Un courrier de l'administration fiscale n'est jamais anodin : proposition de rectification, avis de vérification, mise en demeure, saisie sur votre compte. Mais le contribuable — particulier ou entreprise — a des droits, des garanties et des délais qui jouent dans les deux sens. Cette fiche aide à comprendre ce que le fisc peut faire, et ce que vous pouvez faire face à lui.

Droit Fiscal

Face à une administration puissante, le droit fiscal est d'abord un droit de garanties : le contrôle obéit à des procédures strictes (information préalable, débat contradictoire, motivation), la rectification se discute avant d'être définitive, et chaque imposition se conteste — à condition de respecter une mécanique de délais implacable.

Ces délais jouent dans les deux sens. L'administration est enfermée dans un délai de reprise : trois ans en principe, au-delà desquels vos années sont prescrites — jusqu'à dix ans dans des situations particulières (activité occulte, avoirs à l'étranger non déclarés). Le contribuable, lui, dispose de délais pour répondre à une rectification puis pour réclamer — chaque échéance manquée ferme une porte.

L'autre vérité de cette matière : la plupart des dossiers se gagnent ou se perdent pendant le contrôle, dans le dialogue écrit avec le vérificateur — pas des années plus tard devant le juge.

Délai de reprise.

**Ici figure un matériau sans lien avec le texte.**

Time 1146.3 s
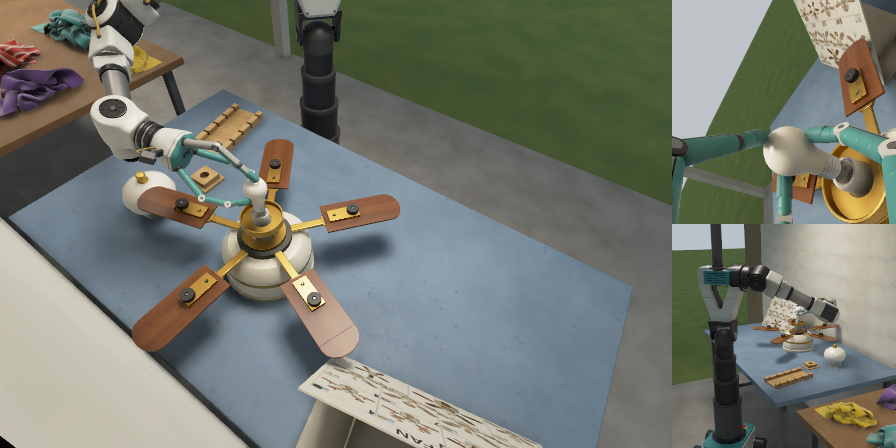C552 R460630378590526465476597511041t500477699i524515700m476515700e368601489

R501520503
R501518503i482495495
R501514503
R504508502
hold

L'administration peut en principe rectifier l'impôt sur le revenu et l'impôt sur les sociétés jusqu'à la fin de la troisième année suivant celle au titre de laquelle l'imposition est due (article L. 169 du Livre des procédures fiscales, Légifrance) ; ce délai est porté jusqu'à dix ans dans des cas particuliers, notamment l'activité occulte et certains avoirs à l'étranger non déclarés.

Réclamation préalable. Toute contestation d'imposition passe par une réclamation à l'administration, à présenter au plus tard le 31 décembre de la deuxième année suivant la mise en recouvrement, le versement de l'impôt ou l'événement qui la motive (article R.* 196-1 du LPF, Légifrance) — délai ramené au 31 décembre de l'année suivante pour les impôts directs locaux (article R.* 196-2). Après une procédure de rectification, un délai spécial court en principe jusqu'au 31 décembre de la troisième année suivant la notification. La réclamation peut être assortie d'une demande de sursis de paiement, des garanties pouvant être exigées au-delà de certains seuils.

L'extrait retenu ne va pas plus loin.